Question

Question 3

A brain specialist performed an experiment to see if sensory deprivation over an extended period of time reduces the alpha-wave frequencies produced by the brain. To determine this, 10 subjects, inmates of a Correctional Centre, were randomly selected.

First, the members of the group were allowed to remain in their cells. Seven days later, alpha-wave frequencies were measured in Hertz for all subjects (nonconfined).

After that, the same group of subjects were placed in solitary confinement for seven days and their alpha-wave frequencies were measured again in Hertz.

The data from both confined and nonconfined groups of the experiment are recorded in the following table.
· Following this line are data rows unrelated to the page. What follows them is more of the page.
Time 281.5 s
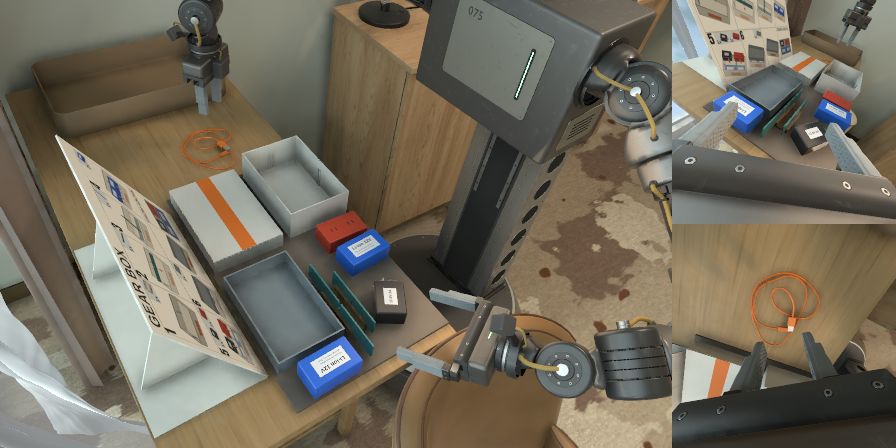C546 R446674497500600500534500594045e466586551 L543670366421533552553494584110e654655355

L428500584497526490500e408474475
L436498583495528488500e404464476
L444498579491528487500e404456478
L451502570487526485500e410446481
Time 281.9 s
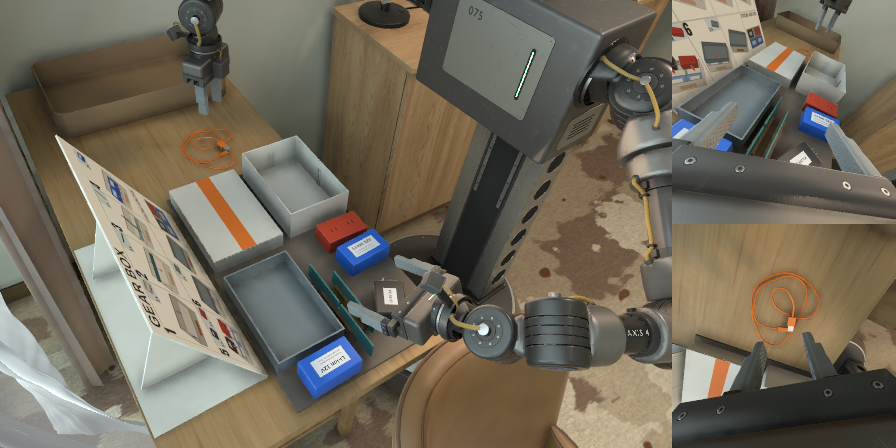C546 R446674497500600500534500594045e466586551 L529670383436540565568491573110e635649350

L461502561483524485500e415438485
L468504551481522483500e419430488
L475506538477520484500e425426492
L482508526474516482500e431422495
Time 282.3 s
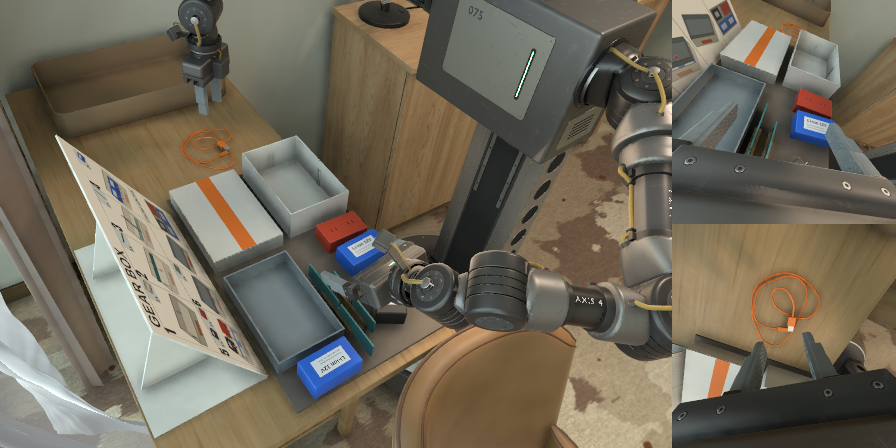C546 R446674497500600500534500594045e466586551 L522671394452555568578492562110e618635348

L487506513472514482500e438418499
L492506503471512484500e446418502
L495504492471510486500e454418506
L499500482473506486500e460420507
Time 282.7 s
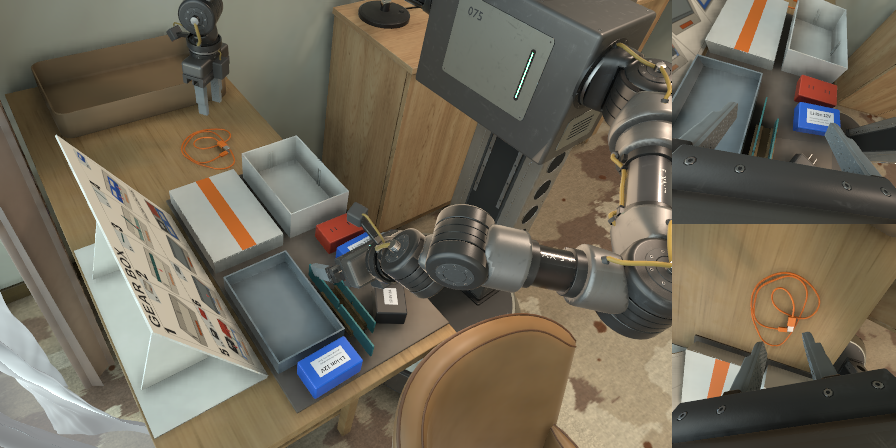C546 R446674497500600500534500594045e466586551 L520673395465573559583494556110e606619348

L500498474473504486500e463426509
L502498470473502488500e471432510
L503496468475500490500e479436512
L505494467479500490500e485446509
Subject #	Confined	Nonconfined
1	7	8
2	10	9
3	9	10
4	9	10
5	10	11
6	9	11
7	11	11
8	12	11
9	11	12
10	12	14

Use a chi-square test to investigate if the solitary confinement reduces the alpha-wave frequencies of the brain. In performing this test, state appropriate hypothesis (define any symbols used). Calculate the value of the test statistic, P-value of this test and write a meaningful conclusion.
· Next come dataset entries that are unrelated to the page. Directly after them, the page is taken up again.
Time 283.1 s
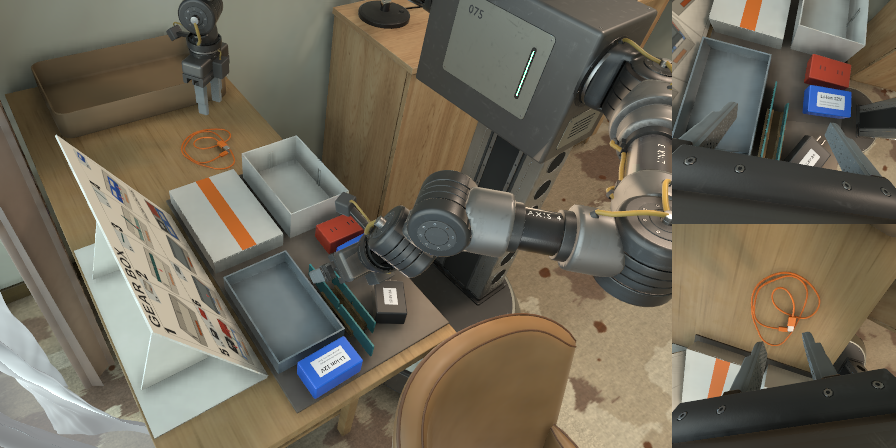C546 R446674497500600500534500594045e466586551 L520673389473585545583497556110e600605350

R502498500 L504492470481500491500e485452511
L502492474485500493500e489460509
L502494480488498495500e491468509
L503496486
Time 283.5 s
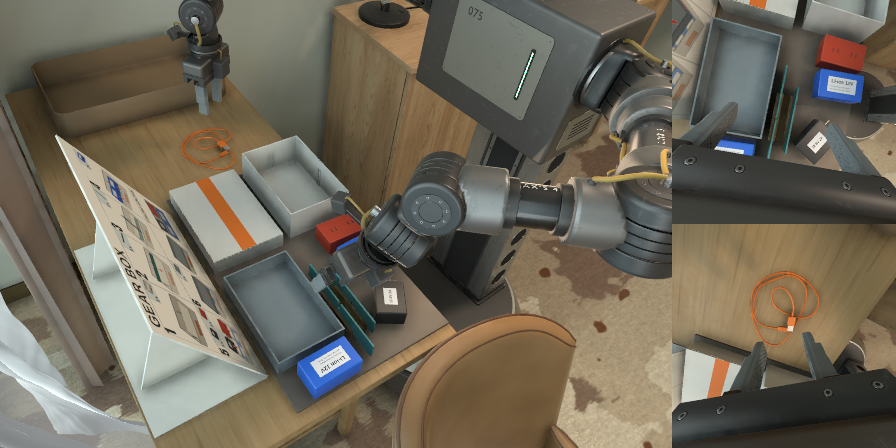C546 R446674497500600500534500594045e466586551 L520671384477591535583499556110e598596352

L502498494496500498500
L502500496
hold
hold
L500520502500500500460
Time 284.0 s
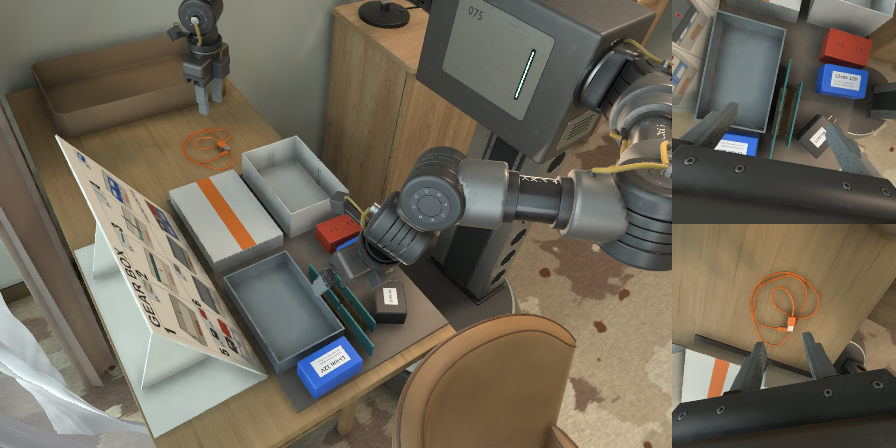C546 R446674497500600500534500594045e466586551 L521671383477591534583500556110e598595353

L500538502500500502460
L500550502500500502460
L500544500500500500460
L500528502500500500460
(While a paired t-test is what would usually be used for this question, we are specifically asking you to perform a chi-square test).

Answer 1

ANSWER:

Confined	Confined (Expected)	squared distance	Non confined	Non confined (Expected)	squared distance	Total
7	100 * 15 / 207 = 7.24	(7.24 - 7)^2 / 7.24 = 0.007	8	107 * 15 / 207 = 7.76	(7.76 - 8)^2 / 7.76 = 0.005	15
10	100 * 19 / 207 = 9.17	(9.17 - 10)^2 / 9.17 = 0.075	9	107 * 19 / 207 = 9.83	(9.83 - 9)^2 / 9.83 = 0.07	19
9	100 * 19 / 207 = 9.17	(9.17 - 9)^2 / 9.17 = 0.003	10	107 * 19 / 207 = 9.83	(9.83 - 10)^2 / 9.83 = 0.002	19
9	100 * 19 / 207 = 9.17	(9.17 - 9)^2 / 9.17 = 0.003	10	107 * 19 / 207 = 9.83	(9.83 - 10)^2 / 9.83 = 0.002	19
10	100 * 21 / 207 = 10.14	(10.14 - 10)^2 / 10.14 = 0.001	11	107 * 21 / 207 = 10.86	(10.86 - 11)^2 / 10.86 = 0.002	21
9	100 * 20 / 207 = 9.66	(9.66 - 9)^2 / 9.66 = 0.045	11	107 * 20 / 207 = 10.34	(10.34 - 11)^2 / 10.34 = 0.015	20
11	100 * 22 / 207 = 10.62	(10.62 - 11)^2 / 10.62 = 0.013	11	107 * 22 / 207 = 11.38	(11.38 - 11)^2 / 11.38 = 0.015	22
12	100 * 23 / 207 = 11.11	(11.11 - 12)^2 / 11.11 = 0.071	11	107 * 23 / 207 = 11.89	(11.89 - 11)^2 / 11.89 = 0.07	23
11	100 * 23 / 207 = 11.11	(11.11 - 11)^2 / 11.11 = 0.001	12	107 * 23 / 207 = 11.89	(11.89 - 12)^2 / 11.89 = 0.001	23
12	100 * 26 / 207 = 12.56	(12.56 - 12)^2 / 12.56 = 0.024	14	107 * 26 / 207 = 13.44	(13.44 - 14)^2 / 13.44 = 0.02	26
Total =100			Total = 107			Total = 207

Chi square test statistic = sum of squared distances

= 0.5 approximately which is way less than critical chi square value needed to reject the null hypothesis

Hence, using chi square test, we do not reject the null hypothesis.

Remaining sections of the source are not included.